Neo4j is a graph database that stores nodes and relationships, instead of tables. In today’s connected world, the connections between items are often as, or more, important than the items themselves. Using a traditional database with a rigid schema often requires many joins and cross-lookups to model the relationships, whereas a graph database allows problems involving many-to-many models the relationships with data that differs to be represented more easily without the restrictions of a pre-defined model.

Auto Machine Learning (AutoML)

Not everyone working with data has an advanced degree in data science or computer science. For those who are subject matter experts in a particular area of expertise, an auto machine learning tool (AutoML) may be helpful for them to build models with their data. Here are some examples of a few AutoML tools.

DataRobot 

An auto machine learning tool for data scientists that builds models and suggests recommendations based on accuracy. The models created by DataRobot then allow the user to compare the options against each other. DataRobot is a great option for its usability, visualization, automation, and models.

H20.ai 

An open-source platform, H20.ai’s autoML takes some of the most difficult workflows and makes them simple to understand. Its driverless AI applies the best data science practices to its models. H20.ai can create visualizations quickly and integrates well into existing workflows.

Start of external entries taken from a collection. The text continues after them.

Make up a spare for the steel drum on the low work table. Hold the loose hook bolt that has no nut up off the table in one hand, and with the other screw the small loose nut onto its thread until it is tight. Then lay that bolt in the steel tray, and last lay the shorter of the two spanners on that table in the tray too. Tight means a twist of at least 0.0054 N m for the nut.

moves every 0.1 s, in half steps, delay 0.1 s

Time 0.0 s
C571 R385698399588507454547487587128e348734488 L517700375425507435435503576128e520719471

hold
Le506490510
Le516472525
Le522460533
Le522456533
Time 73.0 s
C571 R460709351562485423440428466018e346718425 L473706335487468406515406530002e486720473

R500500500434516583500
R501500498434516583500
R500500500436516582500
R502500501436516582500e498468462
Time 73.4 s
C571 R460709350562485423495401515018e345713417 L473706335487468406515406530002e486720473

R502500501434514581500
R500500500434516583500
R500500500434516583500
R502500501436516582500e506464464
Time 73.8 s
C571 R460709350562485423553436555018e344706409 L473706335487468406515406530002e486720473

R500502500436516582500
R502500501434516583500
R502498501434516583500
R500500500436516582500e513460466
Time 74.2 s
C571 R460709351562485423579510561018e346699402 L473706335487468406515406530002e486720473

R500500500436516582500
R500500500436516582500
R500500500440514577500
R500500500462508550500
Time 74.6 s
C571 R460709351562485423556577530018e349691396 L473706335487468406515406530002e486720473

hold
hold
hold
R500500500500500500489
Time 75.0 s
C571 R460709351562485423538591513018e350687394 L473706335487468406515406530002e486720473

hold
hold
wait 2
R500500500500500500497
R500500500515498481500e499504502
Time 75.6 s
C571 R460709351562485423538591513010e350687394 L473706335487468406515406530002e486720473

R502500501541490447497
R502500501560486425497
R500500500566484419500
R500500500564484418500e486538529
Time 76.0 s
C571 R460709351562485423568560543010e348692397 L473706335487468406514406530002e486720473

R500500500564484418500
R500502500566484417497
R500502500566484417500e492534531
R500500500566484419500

So which tool should you learn?

As you can probably guess, there is no one-size-fits-all answer.

The best thing you can do is to take a look at the job descriptions for the industries or companies where you think you might want to work and see what they’re looking for. Regardless of which tool you learn, if you only know one tool your options may be limited. The more tools you’re familiar with, the more adaptable you can be, and since this industry is constantly evolving, it’s important to keep learning new tools in order to keep your skills up-to-date with market demands.